WeeklyWorker

Letters

Pretty pathetic

Priti Patel just loves to send planeloads of impoverished people off to Jamaica. They’re all murderers and rapists of course, though there may be the odd car parking offender sent in error. Anyone who objects is either a “lefty lawyer” or a “do-gooding celebrity”. Many of the passengers have been in the UK for decades, have no home to go to in Jamaica and face living, or dying, on the streets.

Why is she so keen? On the face of it, she comes across as an extremely stupid person in a cabinet full of the sort. Perhaps she’s in a competition with Matt Hancock, Dominic Raab, Gavin Williamson, Michael Gove … (you get the picture) for the Chris Grayling award for 2020. It’s clearly a tough field and there isn’t much time left.

But these things are not necessarily done out of stupidity. She wants all the ‘dangerous criminals’ out of the country before the year end. Dangerous criminals belong in their own country - except Shamima Begum, of course. One reason for this sort of action will be to cheer up the Daily Mail and Sun readers, who hated the European Union with its free movement of people and the subsequent driving down of wages and driving up of rents.
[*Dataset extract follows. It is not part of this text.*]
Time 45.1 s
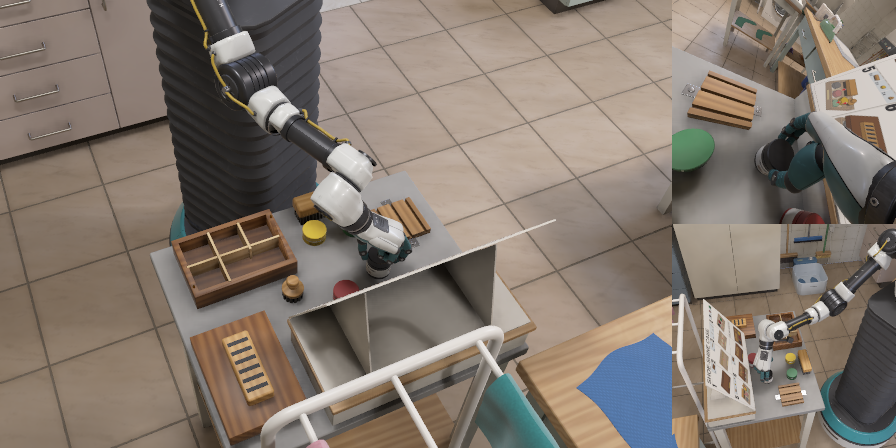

Getting rid of foreigners is why they voted for Brexit in 2016 and for the Tories in 2019.

A couple of questions occur. Won’t even Jamaica have some leverage over the UK from January 1? Do they really have to accept the plane passengers? Another question: does this mean that the EU countries will be sending criminals back to the UK? There have been a lot of stories about dodgy characters and their easy life in Spain.

The UK is not alone in sending people away to die. The Guardian (November 11) had a story about a planeload of asylum-seekers being sent to Cameroon in what their lawyers describe as a “death plane”. Having been abused by US Immigration and Customs Enforcement officers making them sign their own deportation orders, they are being sent to almost certain death in the homeland they had fled from.

In 1963 the TV satire That was the week that was had a mock trial of home secretary Henry Brooke, who had ordered the deportation of a man to Nigeria, where he potentially faced death. The punchline of the sketch had an ‘interrogator’ of Brooke saying, “Mr Brooke you are a murderer!” The BBC wouldn’t dare carry anything like that nowadays, but we can be confident that recent decades have produced a long line of home secretary serial killers.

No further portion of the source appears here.